Closed-door talks continued Tuesday as Gov. Corbett and Republican legislative leaders tried to hammer out differences on major policy initiatives before Sunday's deadline to pass a state budget.
The day brought incremental movement - but no final agreement - on what have come to be known as the Big 3: pension reform, liquor privatization, and transportation funding. Legislators in the Senate also made progress on moving key pieces of a rescue package for Philadelphia's cash-strapped school district.
The legislative activity unfolded against the backdrop of a boisterous rally on the Capitol steps, as hundreds of school employees, children and parents endured the blazing heat to demand adequate school funding.
Among them was Patricia Norris, 56, of Germantown, who is among several Philadelphia school staffers and parents on a hunger strike to raise awareness about the need for more money to keep city schools adequately staffed.
Norris, a food service assistant at Cayuga Elementary, said her school is facing layoffs of key student safety staff. If the school opens its doors without them come September, she had one word to describe what would happen: "Disaster."
She said she has had nothing but water in the last eight days.

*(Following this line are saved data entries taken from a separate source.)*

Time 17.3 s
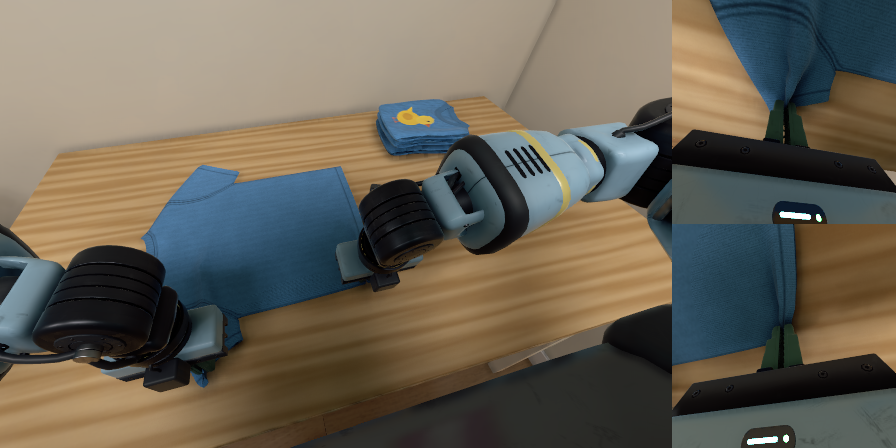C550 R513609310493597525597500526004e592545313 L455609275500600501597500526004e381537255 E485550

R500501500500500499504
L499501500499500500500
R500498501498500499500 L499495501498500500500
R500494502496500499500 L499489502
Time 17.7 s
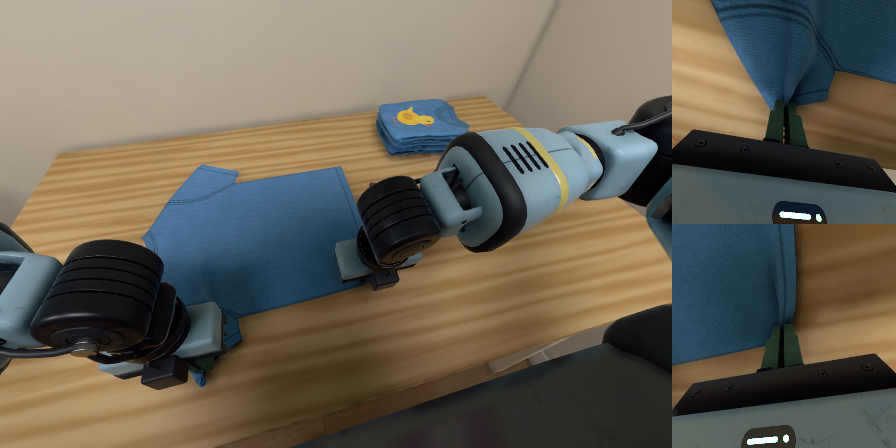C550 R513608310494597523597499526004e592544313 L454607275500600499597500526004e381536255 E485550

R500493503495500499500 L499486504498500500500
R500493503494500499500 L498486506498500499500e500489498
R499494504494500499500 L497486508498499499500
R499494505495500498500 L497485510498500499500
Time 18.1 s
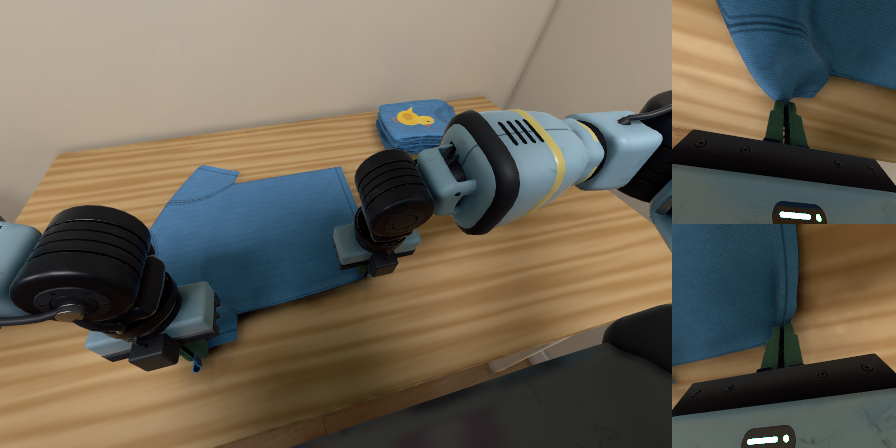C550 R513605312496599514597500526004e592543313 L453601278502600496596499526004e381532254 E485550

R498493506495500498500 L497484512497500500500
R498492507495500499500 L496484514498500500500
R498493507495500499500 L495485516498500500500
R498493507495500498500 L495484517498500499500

"But it feels like a blessing," said Norris. "It feels like victory. I just want the children to be safe and have safe schools."
Legislators and the Corbett administration are working to craft a plan to help city schools, and on Tuesday, the Senate Finance Committee passed four bills that could help the city raise additional funds for schools. One would authorize Philadelphia to create a $2-a-pack cigarette tax, which is considered key to the city’s plan to raise $74 million toward the school district's $304 million budget shortfall.

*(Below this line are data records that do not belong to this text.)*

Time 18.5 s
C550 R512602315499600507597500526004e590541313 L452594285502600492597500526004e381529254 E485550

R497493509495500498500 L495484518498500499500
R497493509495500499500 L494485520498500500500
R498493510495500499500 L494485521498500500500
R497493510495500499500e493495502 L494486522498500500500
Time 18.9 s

On the Big 3, Senate President Pro Tempore Joe Scarnati (R., Jefferson) described talks as "productive," with other Republicans saying they were hopeful for a compromise, despite the differences still dividing them.
On liquor privatization, the Senate could begin debating the latest proposal as early as Wednesday, although they are expected to make changes to it.

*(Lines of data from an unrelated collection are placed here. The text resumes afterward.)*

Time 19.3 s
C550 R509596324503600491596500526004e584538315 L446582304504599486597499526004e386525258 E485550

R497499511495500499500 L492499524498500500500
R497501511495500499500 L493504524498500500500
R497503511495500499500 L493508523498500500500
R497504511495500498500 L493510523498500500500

On transportation, House and Senate Republicans remain split over how much to spend on fixing roads and bridges, as well as funding mass transit - although by day's end, many seemed hopeful for a compromise.
As for pensions, House and Senate Republicans are narrowing their differences over how to best overhaul the state’s big public employee pension systems. But conflicting analyses on the cost of those plans could bog down those efforts.